La Belgique poursuit ses efforts pour garantir un accès équitable au cash sur l’ensemble du territoire. Alors que la réduction des distributeurs automatiques se poursuit dans le sillage de la numérisation bancaire, la pression des autorités se fait plus forte pour préserver ce service de base.
L’Autorité belge de la concurrence (ABC) a rendu ses conclusions sur le projet Batopin, né du regroupement des quatre grandes banques belges. Elle juge que cette initiative a porté atteinte aux droits des consommateurs et impose des mesures correctrices concrètes.

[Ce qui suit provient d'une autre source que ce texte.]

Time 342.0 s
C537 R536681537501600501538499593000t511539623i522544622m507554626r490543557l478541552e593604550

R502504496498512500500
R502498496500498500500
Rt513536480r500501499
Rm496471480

L’accord qui en découle prévoit l’installation de 70 points de retrait supplémentaires d’ici à 2027.
Une injonction à rééquilibrer le réseau bancaire
Depuis 2020, les grandes banques belges — BNP Paribas Fortis, ING, KBC et Belfius — ont mis en œuvre une stratégie commune sous le nom de Batopin, visant à rationaliser la présence des distributeurs automatiques sur le territoire. Ce projet avait pour ambition de limiter les doublons, de réduire les coûts et de regrouper les automates sous une même bannière neutre, baptisée « Point Cash ». En pratique, cela s’est traduit par une baisse importante du nombre total de distributeurs, suscitant de nombreuses critiques, en particulier dans les zones rurales et peu denses.

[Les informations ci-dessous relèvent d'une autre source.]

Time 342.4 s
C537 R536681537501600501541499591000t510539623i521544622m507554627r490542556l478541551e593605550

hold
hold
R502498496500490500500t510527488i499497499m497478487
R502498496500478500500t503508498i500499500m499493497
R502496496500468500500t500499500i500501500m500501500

L’Autorité belge de la concurrence a ouvert une enquête préliminaire, suivie d’une instruction approfondie, afin de déterminer si cette initiative portait préjudice aux usagers. Sa réponse est sans ambiguïté : le projet Batopin a pénalisé les consommateurs en réduisant leur accès au cash. Au lieu d’infliger une amende à l’entreprise et à ses actionnaires, l’auditeur général Damien Gerard a opté pour une solution négociée. L’accord, qu’il qualifie de « juridiquement contraignant », prévoit des engagements fermes de la part du consortium bancaire.
Parmi ces engagements figure l’installation de 70 nouveaux points cash d’ici à 2027, afin de rééquilibrer la couverture géographique du réseau. Ces nouveaux automates viendront s’ajouter à ceux déjà existants dans le cadre de Batopin, avec pour priorité les zones actuellement mal desservies. Cette décision s’inscrit dans une volonté plus large de garantir l’égalité d’accès à l’argent liquide, quels que soient l’âge, la situation géographique ou la familiarité numérique des citoyens.
Une approche pragmatique saluée par les acteurs publics
Selon Damien Gerard, la solution trouvée évite un contentieux lourd tout en obtenant des garanties concrètes. « L’accord scellé améliorera le quotidien des citoyens », a-t-il déclaré au journal Le Soir, en appelant le monde politique à pérenniser ce dispositif jusqu’en 2030. L’auditeur général souligne qu’il ne s’agit pas d’un simple compromis, mais d’un engagement à long terme dont les effets seront évalués et contrôlés régulièrement. L’objectif est de maintenir un réseau robuste et accessible, dans un contexte où le paiement électronique s’impose de plus en plus.
Cette vision est partagée par plusieurs acteurs du secteur public et associatif, qui voyaient dans la stratégie initiale de Batopin un désengagement préoccupant. Si la mutualisation des distributeurs pouvait se justifier économiquement, elle risquait de créer une fracture d’accès à un service encore utilisé par de nombreux citoyens. L’enquête de l’ABC a permis de documenter précisément l’impact négatif sur certaines populations, notamment les personnes âgées et les habitants de zones rurales.
Le caractère contraignant de l’accord constitue une nouveauté notable. Il impose non seulement l’ajout de nouveaux points cash, mais également une surveillance continue de leur déploiement. Cette logique de transparence et de suivi vise à s’assurer que les engagements ne restent pas théoriques. L’ABC pourra, en cas de non-respect, réactiver son pouvoir de sanction, ce qui donne à l’accord une portée effective.